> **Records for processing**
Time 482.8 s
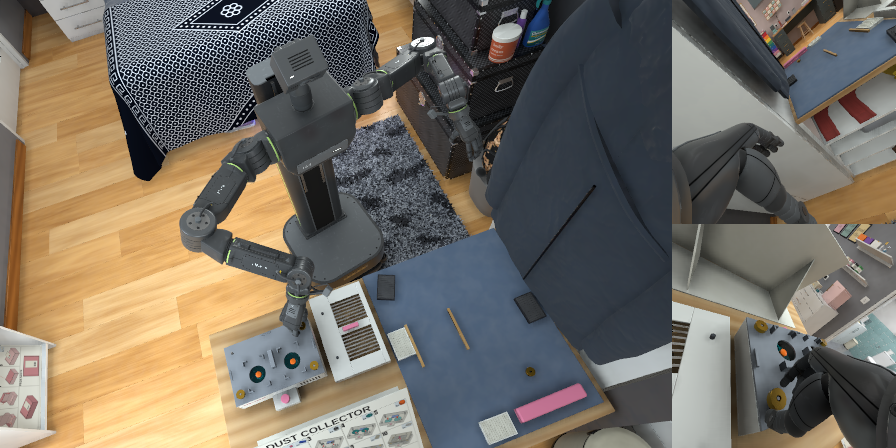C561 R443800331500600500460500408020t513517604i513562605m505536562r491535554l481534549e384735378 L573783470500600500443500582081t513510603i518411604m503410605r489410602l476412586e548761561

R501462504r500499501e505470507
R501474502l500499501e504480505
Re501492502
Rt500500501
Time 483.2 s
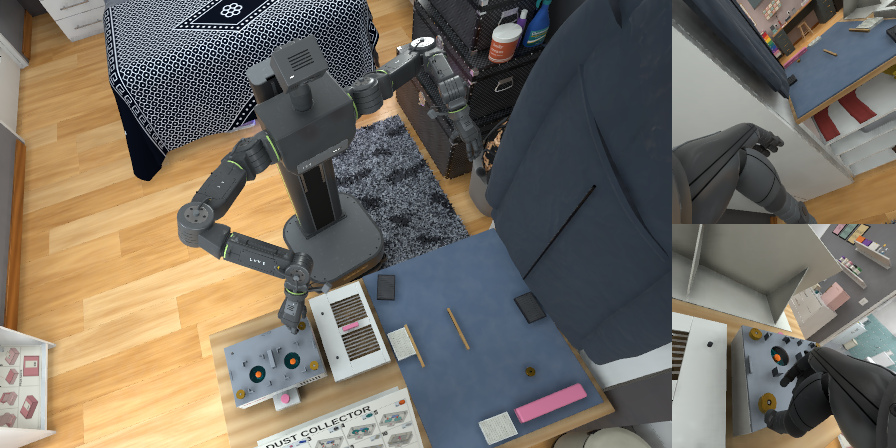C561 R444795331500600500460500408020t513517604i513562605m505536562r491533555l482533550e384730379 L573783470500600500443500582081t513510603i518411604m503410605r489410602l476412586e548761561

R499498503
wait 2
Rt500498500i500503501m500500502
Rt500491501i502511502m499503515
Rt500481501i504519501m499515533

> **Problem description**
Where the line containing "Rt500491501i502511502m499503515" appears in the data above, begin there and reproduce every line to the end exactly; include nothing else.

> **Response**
Rt500491501i502511502m499503515
Rt500481501i504519501m499515533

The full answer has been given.